Linu
Linu

Reputation: 597

Fetching elements from XML and insert into Postgres DB

I have an XML file like this i need to insert this data to PostgreSQL DB.Below is the sample XML and the code which i use ,but i'm not getting any output,Can someone please guide on how to effectively fetch these XML values.
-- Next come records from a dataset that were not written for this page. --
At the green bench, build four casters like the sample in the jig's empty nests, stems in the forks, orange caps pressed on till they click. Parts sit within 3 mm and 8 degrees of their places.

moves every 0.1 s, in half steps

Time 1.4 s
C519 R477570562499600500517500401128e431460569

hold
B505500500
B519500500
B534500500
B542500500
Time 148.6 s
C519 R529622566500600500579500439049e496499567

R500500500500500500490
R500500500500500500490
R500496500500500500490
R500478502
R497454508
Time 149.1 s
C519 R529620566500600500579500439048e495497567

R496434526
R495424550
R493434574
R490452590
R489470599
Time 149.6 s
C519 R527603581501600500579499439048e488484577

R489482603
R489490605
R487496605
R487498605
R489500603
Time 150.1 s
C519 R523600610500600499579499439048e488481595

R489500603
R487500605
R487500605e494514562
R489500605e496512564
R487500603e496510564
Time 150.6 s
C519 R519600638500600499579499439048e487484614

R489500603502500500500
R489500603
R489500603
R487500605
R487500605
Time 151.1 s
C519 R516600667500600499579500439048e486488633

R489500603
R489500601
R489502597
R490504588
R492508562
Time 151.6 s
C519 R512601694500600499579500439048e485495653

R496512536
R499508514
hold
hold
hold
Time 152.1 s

<?xml version="1.0" encoding="utf-8"?>
<rss xmlns:g="http://base.google.com/ns/1.0" version="2.0" encoding="utf-8">
  <config>
    <g:system>Magento</g:system>
    <g:extension>Magmodules_Googleshopping</g:extension>
    <g:extension_version>1.6.8</g:extension_version>
    <g:store>emb</g:store>
    <g:url>https://www.xxxxx.com/</g:url>
    <g:products>1320</g:products>
    <g:generated>2020-06-11 11:18:32</g:generated>
    <g:processing_time>17.5007</g:processing_time>
  </config>
  <channel>
    <item>
      <g:id>20</g:id>
      <g:title>product 1</g:title>
      <g:description>description about product 1</g:description>
      <g:gtin>42662</g:gtin>
      <g:brand>company</g:brand>
      <g:mpn>0014</g:mpn>
      <g:link>link.html</g:link>
      <g:image_link>link/c/a/cat_21_16.jpg</g:image_link>
      <g:availability>in stock</g:availability>
      <g:condition>new</g:condition>
      <g:price>9</g:price>
      <g:shipping>
        <g:country>UAE</g:country>
        <g:service>DHL</g:service>
        <g:price>2.90</g:price>
      </g:shipping>
    </item>
    <item>
     .
     .
     .
   </item>

Below is the script which i use, Python : 3.5 Postgres version 11

    # import modules
    import sys
    import psycopg2
    import datetime
    now = datetime.datetime.now()
    # current data and time
    dt = now.strftime("%Y%m%dT%H%M%S")

    # xml tree access
    #from xml.etree import ElementTree
    import xml.etree.ElementTree as ET

    # incremental variable
    x = 0
    with open('/Users/admin/documents/shopping.xml', 'rt',encoding="utf8") as f:
            #tree = ElementTree.parse(f)
            tree = ET.parse(f)
    # connection to postgreSQL database
    try:
        conn=psycopg2.connect(host='localhost', database='postgres',
                                       user='postgres', password='postgres',port='5432')
    except:
        print ("Hey I am unable to connect to the database.")
    cur = conn.cursor()
    # access the xml tree element nodes
    try:
        for node in tree.findall('.//item'):
            src = node.find('id')
            tgt = node.find('mpn')
            print(node)

    except:
        print ("Oops I can't insert record into database table!")
        conn.commit()
        conn.close()

The current output i'm getting is like,

None
None
None

Expected Output,

id title       description    gtin ......
20 product 1   g:description  xxxx .....

Upvotes: 0

Views: 404

Answers (1)

furas
furas

Reputation: 142641

Strange is that you can't find item. It seems you use wrong file and it doesn't have item.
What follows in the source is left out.